Hoarding - the Aftermath


Hoarding is a very serious and devastating situation. It is emotionally draining. For the Professional Organizers that work with Hoarding clients it is unlike what you see on the T.V. shows. It is much more personal and more devastating.

Sometimes clients come into your life and make an impact that you never expected. One such client of mine was a hoarder.  As with most hoarders Professional Organizers usually know to expect the worst. My client was a wonderful, highly educated woman with a problem. A problem that I always suspected would eventually lead to her death.

But - she was lucky. As I had anticipated a fire did break out in her home but she was pulled out of her house by some neighbors and she survived. Not without extensive physical damage. But she survived.

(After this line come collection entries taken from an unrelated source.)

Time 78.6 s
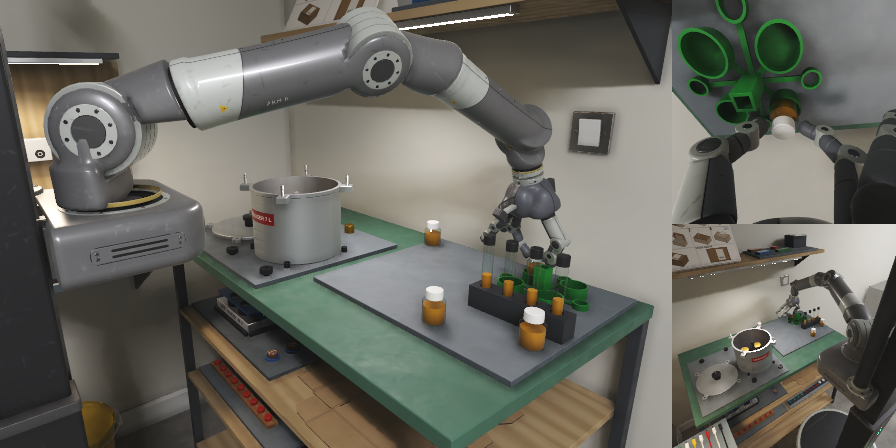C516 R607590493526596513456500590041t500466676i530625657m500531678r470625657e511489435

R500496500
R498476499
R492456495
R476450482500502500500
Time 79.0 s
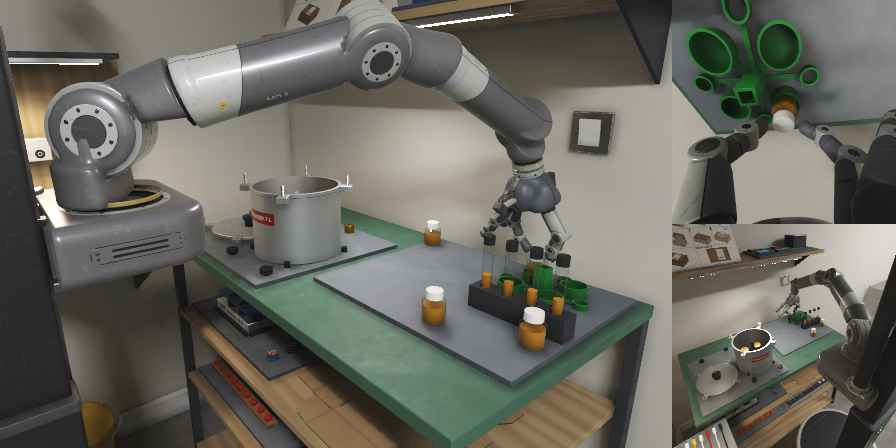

The fire did finally force her out of her home and she is now living in a nursing home where she is getting the treatment she deserves.

Not everyone is so lucky.

Hoarding is a serious problem.

Read some of the stories from the past:

Langley Collyer

He lived with his brother, Homer, who was blind and paralyzed, in a three story mansion in New York.

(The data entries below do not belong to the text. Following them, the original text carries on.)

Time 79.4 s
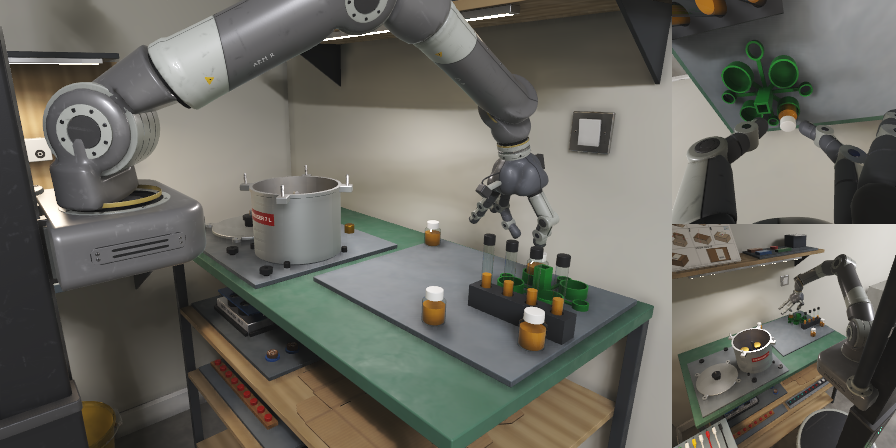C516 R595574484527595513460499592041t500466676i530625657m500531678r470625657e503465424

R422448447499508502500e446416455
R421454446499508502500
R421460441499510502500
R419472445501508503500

It was filled from floor to ceiling with newspapers, boxes, barrels, crates and 10 grand pianos.

On March 21, 1947, the New York police received a tip that there was a dead body in the house. They broke down the front door but couldn’t get in because of all of the stuff.

They climbed in through a second story window and found Homer, dead. He had died of a heart attack.

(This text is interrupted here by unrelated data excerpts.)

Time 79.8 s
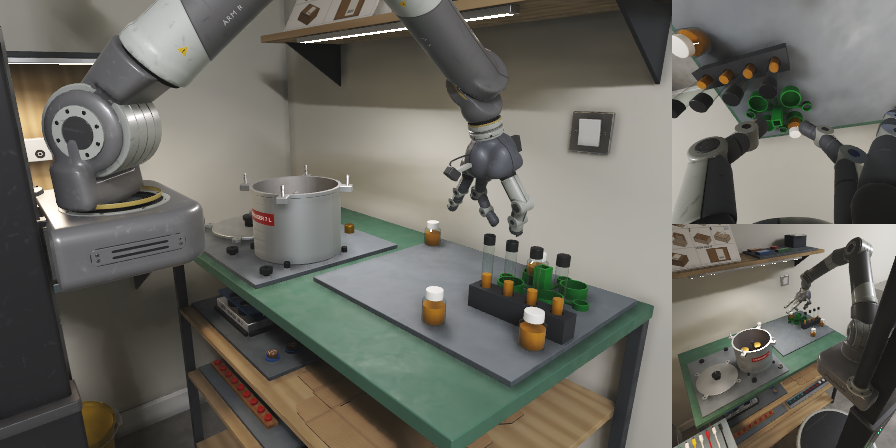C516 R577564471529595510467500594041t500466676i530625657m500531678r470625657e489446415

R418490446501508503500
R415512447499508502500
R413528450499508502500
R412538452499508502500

The house was a maze of nests & tunnels and was booby trapped. There were trip wires that would bring down debris on any intruders.

Workers cut through the roof and lifted out 136 tons of junk.

After 18 days they found the body of Langley Collyer who had been dead for weeks.

It appeared that he had been crawling through a tunnel to deliver dinner to his brother when he triggered one of his own booby traps and suffocated. Homer had then starved to death.

What was salvageable from the tons of junk that had been collected, sold for less than $ 2,000 at auction. The house, condemned as a health and fire hazard, was razed. Today it is a parking lot.

Grey Gardens

In the early 1970s, two women related to Jackie Onassis were the subjects of the critically acclaimed documentary, Grey Gardens, about eccentric behavior. The women, Edith Bouvier Beale and her mother, Edith Ewing Bouvier, were former New York socialites who spent their days holed up in a decrepit East Hampton mansion.

When the Suffolk County Board of Health raided their house, they found piles upon piles of garbage amid human and animal waste. It was said that only three of the mansion’s 28 rooms were used, while the others were occupied by hundreds of cats, possums and raccoons.

When word of the deplorable conditions got o Jackie-O, she and her then-husband Aristotle Onassis paid $32,000 to clean the house, install a new furnace and plumbing system, and cart away 1,000 bags of garbage.